A hand presses against my shoulder. “Stay with me, Lee. I can get a real doctor, but your vitals look good.”
Watson is due to start his internship at the hospital in two weeks. All jokes about a Dr. Watson had been spent well before he got to med school. “I got stabbed.”
“Yes, you did, you idiot. Police are camped outside. As soon as you get the all clear, the
y’re going to be in to talk to you.”
“Why did they let you in?”
“Sherry works here. She pulled some strings.” He stands up, moving for the door. “We thought we’d lost you, Lee. And since you’re still here, we need to nail the bastard who did this to you.”
Bastard. The word makes me flinch. Too personal. Watson doesn’t notice. Sherry will apologize for him later and it will mean the same thing. I poke at the foreign spot in my mind. That connection tying me to the girl I don’t want.

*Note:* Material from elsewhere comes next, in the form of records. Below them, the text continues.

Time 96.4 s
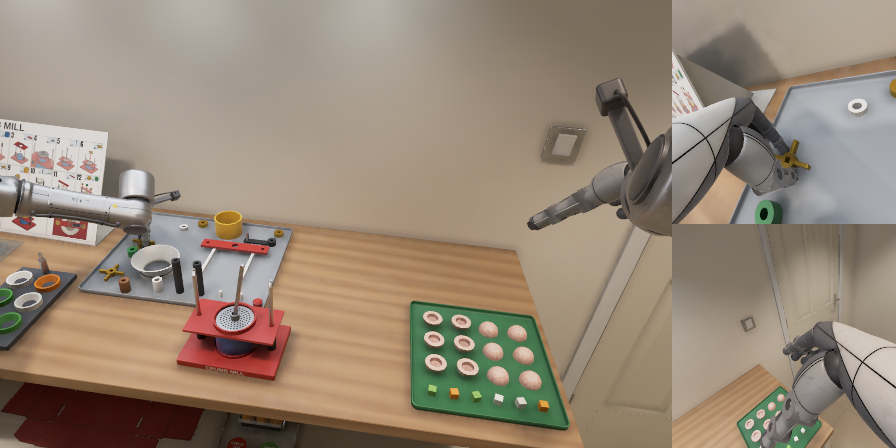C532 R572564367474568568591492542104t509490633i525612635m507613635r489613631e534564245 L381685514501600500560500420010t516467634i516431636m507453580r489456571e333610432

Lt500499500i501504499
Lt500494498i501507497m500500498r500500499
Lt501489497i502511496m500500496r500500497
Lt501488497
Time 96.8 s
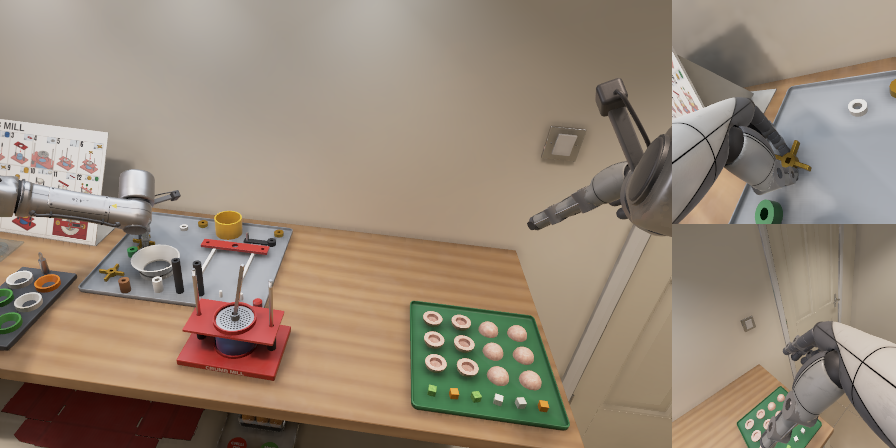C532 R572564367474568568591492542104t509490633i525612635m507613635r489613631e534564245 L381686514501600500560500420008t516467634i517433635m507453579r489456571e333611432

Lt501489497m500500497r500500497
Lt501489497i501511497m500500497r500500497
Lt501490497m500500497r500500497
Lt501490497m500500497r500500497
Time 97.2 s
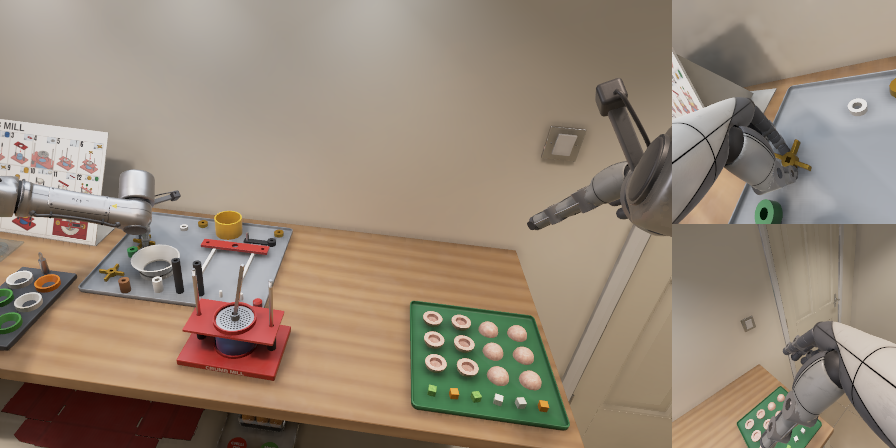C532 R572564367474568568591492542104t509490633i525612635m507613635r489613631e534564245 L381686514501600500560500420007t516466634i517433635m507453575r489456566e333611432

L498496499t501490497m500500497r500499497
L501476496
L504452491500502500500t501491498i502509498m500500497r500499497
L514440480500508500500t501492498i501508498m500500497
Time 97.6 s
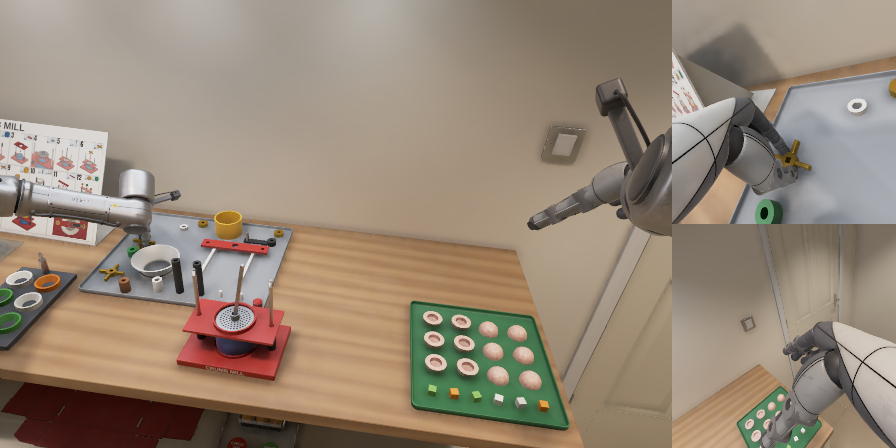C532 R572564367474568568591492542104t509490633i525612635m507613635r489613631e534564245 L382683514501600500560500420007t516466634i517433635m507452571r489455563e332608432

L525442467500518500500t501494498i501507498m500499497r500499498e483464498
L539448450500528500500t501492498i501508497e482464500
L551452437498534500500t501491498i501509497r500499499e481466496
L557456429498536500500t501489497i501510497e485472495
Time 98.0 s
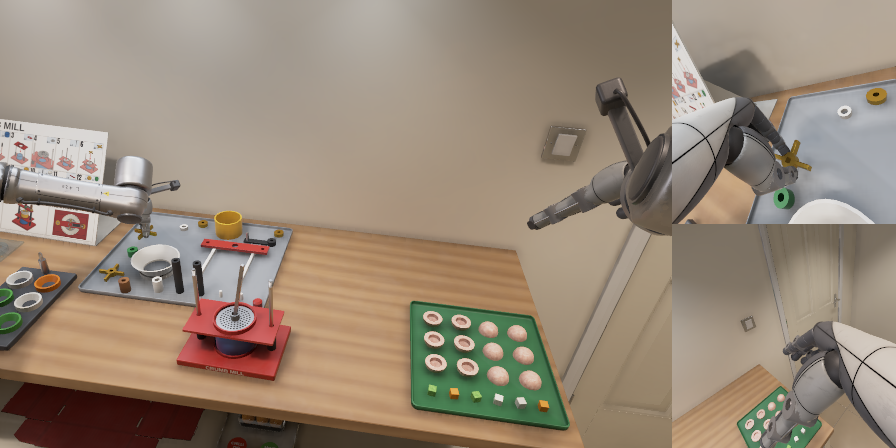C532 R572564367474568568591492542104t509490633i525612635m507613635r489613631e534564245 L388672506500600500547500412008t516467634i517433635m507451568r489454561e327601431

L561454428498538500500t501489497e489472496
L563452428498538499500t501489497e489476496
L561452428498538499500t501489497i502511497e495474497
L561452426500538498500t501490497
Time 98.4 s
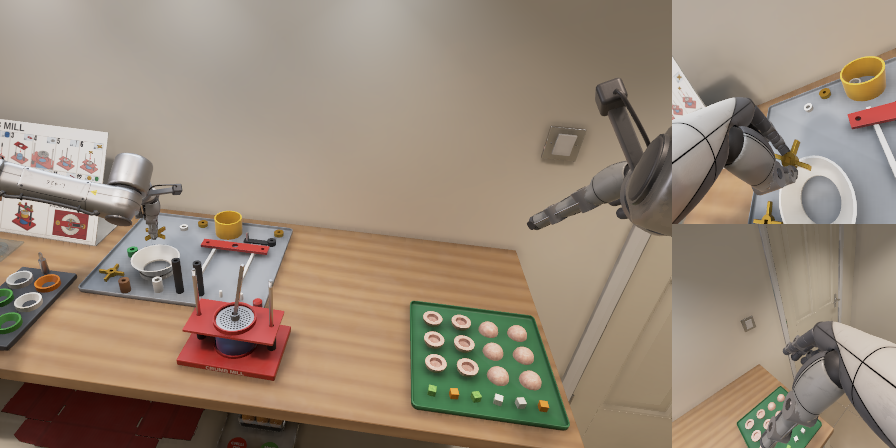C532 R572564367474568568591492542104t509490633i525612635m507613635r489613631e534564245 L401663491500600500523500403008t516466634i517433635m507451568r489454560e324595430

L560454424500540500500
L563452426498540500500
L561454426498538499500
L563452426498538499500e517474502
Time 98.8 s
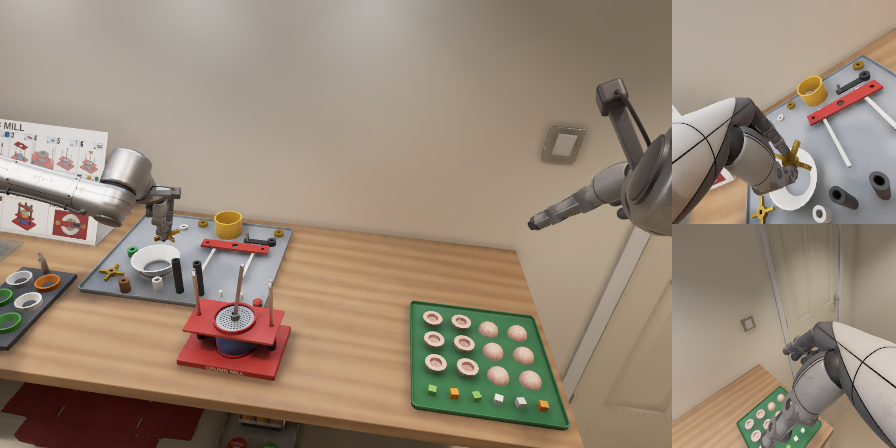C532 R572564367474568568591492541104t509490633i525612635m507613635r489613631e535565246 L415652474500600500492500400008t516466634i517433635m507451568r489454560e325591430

The other side remains stubbornly silent.
When the police come in, they spend an hour going over the details of my story. I tell them the truth. Mostly. They ask if I could identify my attacker should I ever see her again.
I tell them no and when they leave I watch the news.
Two bodies found in an apartment building, one survivor, stabilized in the hospital. Both corpses had two words carved into their chests. For Jill.
• • •
Sherry is worried because Watson is worried.
She hovers just outside my periphery as she always has. Sherry isn’t pretty. She has a long face, thick glasses and crooked teeth. Her dark mess of curls twists off into fly-aways and puffs out in humidity. She’s solidly built and broad shouldered, exuding a steady presence every place she goes.
I’ve never liked her. She tumbled into Dante’s life and changed him into Watson. As long as Watson has Sherry, there’s no room for another person.
Sherry likes me. She likes me because Watson does.
She also resents me, just a little. Sherry may be the center of Watson’s world, but I’m his best friend.